A long-held ambition of Naspers, Africa’s most valuable company, has been to narrow the margin between its market value and the value of its wildly successful $32 million investment for a 46.5% stake in Tencent, the Chinese internet company, back in 2001.
With that stake now worth $134 billion—about 30% more valuable than Naspers itself—CEO Bob van Dijk has been increasingly vocal about exploring ways to close that gap, including courting a wider pool of investors beyond South Africa’s capital markets where Naspers is currently listed.
Naspers’ latest move is to form a NewCo, a new group comprising of its international internet assets, which will be listed on Euronext, the European stock exchange based in Amsterdam. (The company says an official name for NewCo will be announced in coming months.) Naspers will own approximately 75% of NewCo and will retain its primary listing on the Johannesburg Stock Exchange after the proposed listing scheduled for the second half of 2019, the South-Africa based company said in its statement.
While forming and listing NewCo on Euronext in Amsterdam opens Naspers up to a larger capital pool, crucially it also trims its weighting on the Johannesburg Stock Exchange—currently around 25%.

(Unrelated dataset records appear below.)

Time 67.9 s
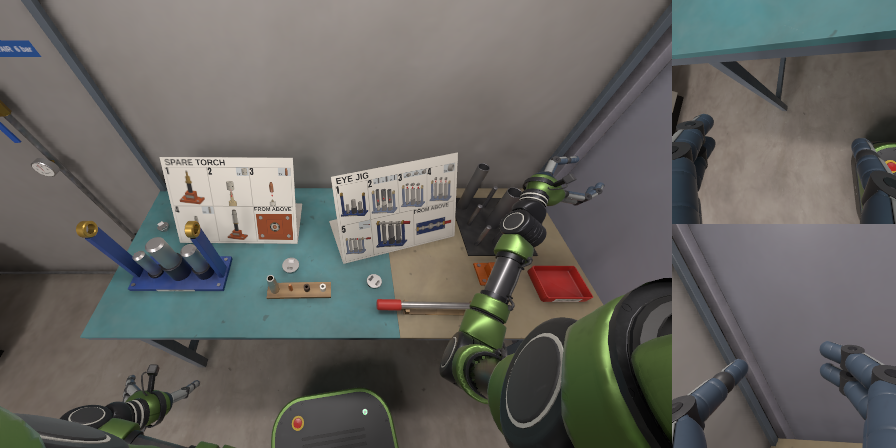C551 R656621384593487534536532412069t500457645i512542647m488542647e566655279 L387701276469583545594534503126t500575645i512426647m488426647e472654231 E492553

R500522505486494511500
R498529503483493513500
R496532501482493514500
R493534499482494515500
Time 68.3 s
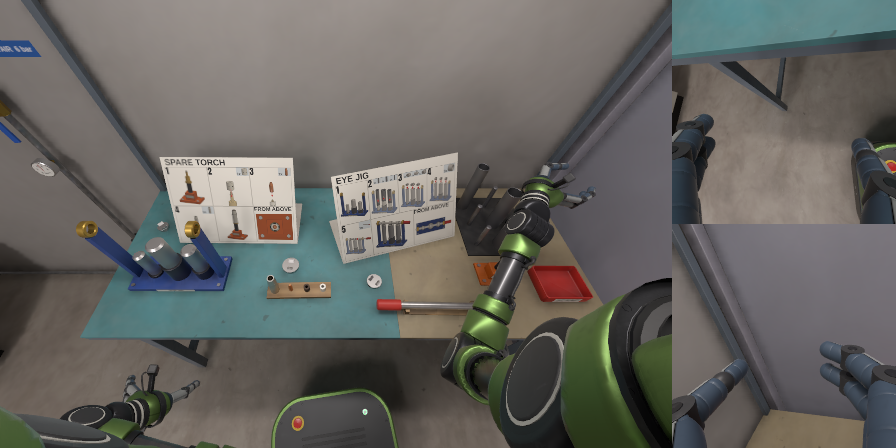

NewCo is “likely to become the largest listed consumer internet group in Europe by asset value,” Naspers claimed in its statement. Those assets include its Tencent stake (now down to 31%) as well as investments in Swiggy, the Indian e-commerce startup and Mail.Ru, a major Russian internet platform. The company has also made other savvy international bets and more than doubled its $616 million investment in Flipkart, the Indian e-commerce company, when it sold its 11% stake for $1.6 billion last May.
The formation of the group comes a month after Naspers completed the process of listing MultiChoice Group, its video entertainment arm, as a separate entity on the Johannesburg Stock Exchange as part of van Dijk’s strategy to transform the century-old former newspaper publisher into “a global consumer internet company.” Following the unbundling of MultiChoice Group, Naspers’ revenues and profits now entirely come from its internet companies.
But while it has pursued international internet investments, seemingly in a bid to replicate its success with Tencent, Naspers has also been keen to stress its continued interest in making internet bets closer to home: last October, it announced plans to invest $314 million in tech businesses in South Africa over the next three years.